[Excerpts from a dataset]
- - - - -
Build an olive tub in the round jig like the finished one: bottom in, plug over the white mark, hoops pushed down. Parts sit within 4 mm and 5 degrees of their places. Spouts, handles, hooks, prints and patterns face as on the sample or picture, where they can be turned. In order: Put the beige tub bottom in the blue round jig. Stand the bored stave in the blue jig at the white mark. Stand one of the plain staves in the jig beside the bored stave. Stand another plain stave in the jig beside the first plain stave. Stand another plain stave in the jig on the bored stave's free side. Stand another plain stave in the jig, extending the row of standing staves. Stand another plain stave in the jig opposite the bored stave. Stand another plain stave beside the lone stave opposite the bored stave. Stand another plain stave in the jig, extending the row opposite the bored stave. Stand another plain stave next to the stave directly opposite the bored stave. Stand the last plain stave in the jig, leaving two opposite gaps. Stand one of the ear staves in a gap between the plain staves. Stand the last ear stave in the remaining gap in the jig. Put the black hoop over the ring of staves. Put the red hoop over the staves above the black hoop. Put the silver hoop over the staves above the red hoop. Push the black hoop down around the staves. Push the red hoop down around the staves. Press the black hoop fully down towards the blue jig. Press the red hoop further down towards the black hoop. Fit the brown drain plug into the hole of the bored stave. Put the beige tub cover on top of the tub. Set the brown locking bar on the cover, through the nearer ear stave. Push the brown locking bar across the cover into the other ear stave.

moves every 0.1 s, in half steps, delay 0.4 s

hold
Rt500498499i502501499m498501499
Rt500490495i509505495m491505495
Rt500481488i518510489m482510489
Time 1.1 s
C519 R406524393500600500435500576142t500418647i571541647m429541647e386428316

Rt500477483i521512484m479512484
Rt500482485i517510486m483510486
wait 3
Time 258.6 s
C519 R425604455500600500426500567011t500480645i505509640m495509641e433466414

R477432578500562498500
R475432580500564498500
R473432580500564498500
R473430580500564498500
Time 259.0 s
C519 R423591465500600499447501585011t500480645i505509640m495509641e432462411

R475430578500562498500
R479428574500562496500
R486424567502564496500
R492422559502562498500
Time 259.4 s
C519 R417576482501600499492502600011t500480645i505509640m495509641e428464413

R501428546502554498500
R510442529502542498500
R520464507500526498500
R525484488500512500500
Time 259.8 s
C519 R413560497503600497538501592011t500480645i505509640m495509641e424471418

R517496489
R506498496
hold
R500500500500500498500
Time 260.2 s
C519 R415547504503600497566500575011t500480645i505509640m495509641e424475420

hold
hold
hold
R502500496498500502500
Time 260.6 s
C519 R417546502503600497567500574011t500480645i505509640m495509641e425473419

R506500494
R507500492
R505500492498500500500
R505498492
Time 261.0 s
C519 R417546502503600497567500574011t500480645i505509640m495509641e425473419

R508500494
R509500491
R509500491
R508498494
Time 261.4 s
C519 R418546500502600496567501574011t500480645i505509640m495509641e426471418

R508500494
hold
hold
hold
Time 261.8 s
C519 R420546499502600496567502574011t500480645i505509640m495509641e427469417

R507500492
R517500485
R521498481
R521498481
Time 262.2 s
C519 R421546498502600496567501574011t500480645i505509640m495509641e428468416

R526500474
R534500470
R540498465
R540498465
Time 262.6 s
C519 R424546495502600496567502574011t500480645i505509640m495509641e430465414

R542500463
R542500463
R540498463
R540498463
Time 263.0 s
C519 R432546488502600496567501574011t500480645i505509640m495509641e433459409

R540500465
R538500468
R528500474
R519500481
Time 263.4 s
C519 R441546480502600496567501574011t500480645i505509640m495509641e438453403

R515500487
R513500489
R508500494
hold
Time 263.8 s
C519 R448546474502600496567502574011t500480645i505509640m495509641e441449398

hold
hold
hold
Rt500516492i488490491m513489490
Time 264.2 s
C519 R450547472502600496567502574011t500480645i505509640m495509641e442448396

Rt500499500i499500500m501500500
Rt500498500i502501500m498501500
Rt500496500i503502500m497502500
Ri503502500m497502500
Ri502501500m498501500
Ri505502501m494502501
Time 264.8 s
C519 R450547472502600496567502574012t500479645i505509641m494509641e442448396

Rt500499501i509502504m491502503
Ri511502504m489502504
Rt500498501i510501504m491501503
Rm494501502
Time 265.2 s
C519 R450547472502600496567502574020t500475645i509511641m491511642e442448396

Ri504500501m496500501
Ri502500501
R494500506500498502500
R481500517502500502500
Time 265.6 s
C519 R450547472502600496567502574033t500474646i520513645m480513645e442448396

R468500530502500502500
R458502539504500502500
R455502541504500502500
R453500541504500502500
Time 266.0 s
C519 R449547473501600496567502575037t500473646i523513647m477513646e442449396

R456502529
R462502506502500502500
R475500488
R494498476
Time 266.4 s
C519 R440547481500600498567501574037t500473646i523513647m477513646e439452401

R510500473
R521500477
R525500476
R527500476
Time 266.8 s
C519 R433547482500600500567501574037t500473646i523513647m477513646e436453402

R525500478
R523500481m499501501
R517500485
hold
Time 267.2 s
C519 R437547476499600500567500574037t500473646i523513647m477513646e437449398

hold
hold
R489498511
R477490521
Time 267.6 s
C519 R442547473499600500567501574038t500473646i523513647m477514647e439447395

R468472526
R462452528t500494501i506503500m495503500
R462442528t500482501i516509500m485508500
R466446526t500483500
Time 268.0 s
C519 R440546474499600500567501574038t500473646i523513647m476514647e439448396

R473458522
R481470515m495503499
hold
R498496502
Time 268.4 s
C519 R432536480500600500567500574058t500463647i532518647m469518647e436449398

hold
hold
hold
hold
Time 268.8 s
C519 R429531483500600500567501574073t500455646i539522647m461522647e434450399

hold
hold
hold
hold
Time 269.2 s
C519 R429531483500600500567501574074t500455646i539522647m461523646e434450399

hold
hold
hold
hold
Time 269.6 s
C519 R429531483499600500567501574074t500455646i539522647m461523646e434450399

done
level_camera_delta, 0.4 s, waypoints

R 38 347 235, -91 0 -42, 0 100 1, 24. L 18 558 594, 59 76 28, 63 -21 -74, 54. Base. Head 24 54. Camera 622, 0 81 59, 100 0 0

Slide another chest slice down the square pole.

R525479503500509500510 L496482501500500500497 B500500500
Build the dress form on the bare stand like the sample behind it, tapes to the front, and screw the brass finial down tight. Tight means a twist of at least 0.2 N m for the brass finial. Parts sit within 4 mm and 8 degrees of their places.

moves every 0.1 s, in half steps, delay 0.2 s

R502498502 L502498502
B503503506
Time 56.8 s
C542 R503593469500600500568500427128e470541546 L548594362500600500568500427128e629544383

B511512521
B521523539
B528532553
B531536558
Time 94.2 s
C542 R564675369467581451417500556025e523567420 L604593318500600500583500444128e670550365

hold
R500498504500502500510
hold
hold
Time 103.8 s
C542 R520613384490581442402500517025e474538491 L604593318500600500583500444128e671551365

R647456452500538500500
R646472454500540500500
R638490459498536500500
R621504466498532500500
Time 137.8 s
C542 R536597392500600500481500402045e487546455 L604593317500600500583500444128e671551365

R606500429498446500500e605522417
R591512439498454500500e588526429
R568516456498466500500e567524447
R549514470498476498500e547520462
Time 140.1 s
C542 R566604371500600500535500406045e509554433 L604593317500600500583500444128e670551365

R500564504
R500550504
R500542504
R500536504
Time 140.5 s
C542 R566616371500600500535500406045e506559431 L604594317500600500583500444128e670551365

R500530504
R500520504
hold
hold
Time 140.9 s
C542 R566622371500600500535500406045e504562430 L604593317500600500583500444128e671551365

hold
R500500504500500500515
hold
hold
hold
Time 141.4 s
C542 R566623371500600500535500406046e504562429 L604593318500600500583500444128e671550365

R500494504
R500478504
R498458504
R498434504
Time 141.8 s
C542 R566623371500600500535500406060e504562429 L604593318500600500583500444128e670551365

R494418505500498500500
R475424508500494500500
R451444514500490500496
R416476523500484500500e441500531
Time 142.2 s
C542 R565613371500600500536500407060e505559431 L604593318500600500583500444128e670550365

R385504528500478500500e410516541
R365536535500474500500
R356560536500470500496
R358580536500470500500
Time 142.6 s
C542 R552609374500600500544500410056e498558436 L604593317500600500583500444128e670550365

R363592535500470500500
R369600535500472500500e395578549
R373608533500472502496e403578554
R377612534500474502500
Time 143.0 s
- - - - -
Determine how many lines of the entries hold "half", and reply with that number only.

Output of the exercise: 2